Fui a hurtadillas por uno de los callejones que desembocaba en la calle del Mercado Central y me topé con un vendedor de fuegos artificiales, que aprovechaba la confusión para escapar con su mercancía ilegal a cuestas. Le amenacé con dar el chivatazo a las autoridades si no me regalaba unos cuantos, y prefirió dármelos todos con tal de que le dejase escapar en el acto. ¡Cuán útil me fue entonces esa caja de cerillas que me había costado mi carné de identidad, mi ropa y todos mis ahorros!
El Hada verde se había subido a hombros sobre el Hada roja, que era mucho más fornida y corpulenta que ella, y ahora repartía taconazos y patadas a los Guardias Reales cuando intentaban acercársele. Yo, por mi parte, apunté con los cohetes desde mi escondite; los encendí todos a la vez y llevé a cabo un ataque pirotécnico que no sólo derribó a los Guardias: además creó una cortina de humo que permitió escapar a mis futuras benefactores (y se convirtió en un espectáculo divertido para el resto de habitantes de la ciudad, desconocedores de que aquellos fuegos de artificio eran parte de un pequeño disturbio callejero). Ojalá pudiera decir que el éxito de la ofensiva se debió a mi talento, pero fue gracias a que el azar estuvo por un instante de nuestra parte.
Rosa salió de la habitación despeinada, con los zapatos en la mano y Gato dentro de la mochila. No se veía ningún Monitor en el pasillo, pues se suponía que la Residencia debía de estar vacía a esa hora, así que se atrevió a correr hasta las escaleras. Utilizar el ascensor era muy arriesgado: podría ser sorprendida entrando o saliendo. La única alternativa para avanzar rápido era lanzarse escaleras abajo, rodear el jardín exterior, entrar por la puerta trasera de la cocina, atravesar el comedor y rezar al Supremo Autor para que no hubiera Monitores vigilando el edificio donde estaba el aula.
La chica desanudó el pañuelo de su uniforme y lo usó para cubrirse la cara. Lo mismo hizo con la capucha de la sudadera y su cabello (cuyo color extremadamente llamativo resultaba tan inconveniente en estos momentos); es decir, cubrió lo segundo con lo primero. Estaba decidida apostar por la única oportunidad que tenía de no verse en la calle junto a la niña de las cerillas, sin lugar dónde dormir, sin clases a las que asistir, sin amistades y sin un novio Príncipe.
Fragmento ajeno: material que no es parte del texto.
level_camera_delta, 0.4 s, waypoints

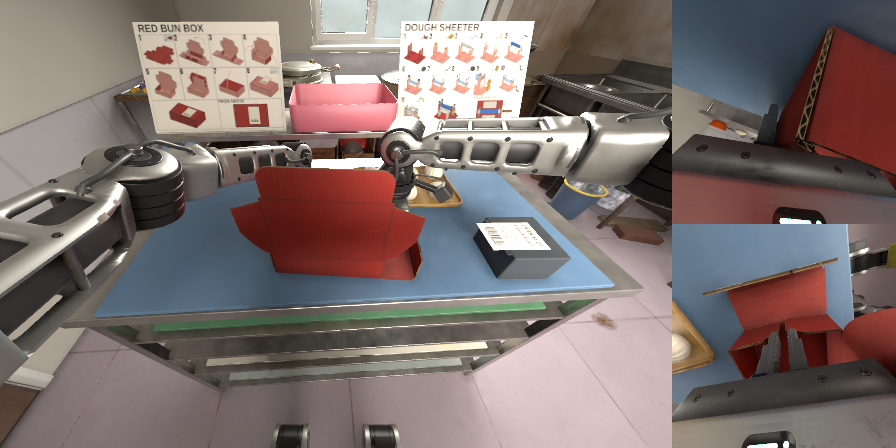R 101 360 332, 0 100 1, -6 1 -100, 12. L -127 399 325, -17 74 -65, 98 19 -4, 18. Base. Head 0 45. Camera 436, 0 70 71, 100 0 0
Las Hadas parecían tener dificultades para avanzar por el empedrado de la calle (¿a quién se le ocurre salir a repartir propaganda llevando tacones?), mientras los Guardias se ponían en pie de nuevo y reorganizaban su pelotón. Tenía que hacer algo para retrasarlos, así que corrí a la nube de polvo y humo cubriéndome el pelo con la chaqueta; cogí uno de los aerosoles, lo encendí con otra cerilla y utilicé el improvisado lanzallamas para derretirles la visera del casco a los Guardias, y fundirles luego la suela de la botas al pavimento.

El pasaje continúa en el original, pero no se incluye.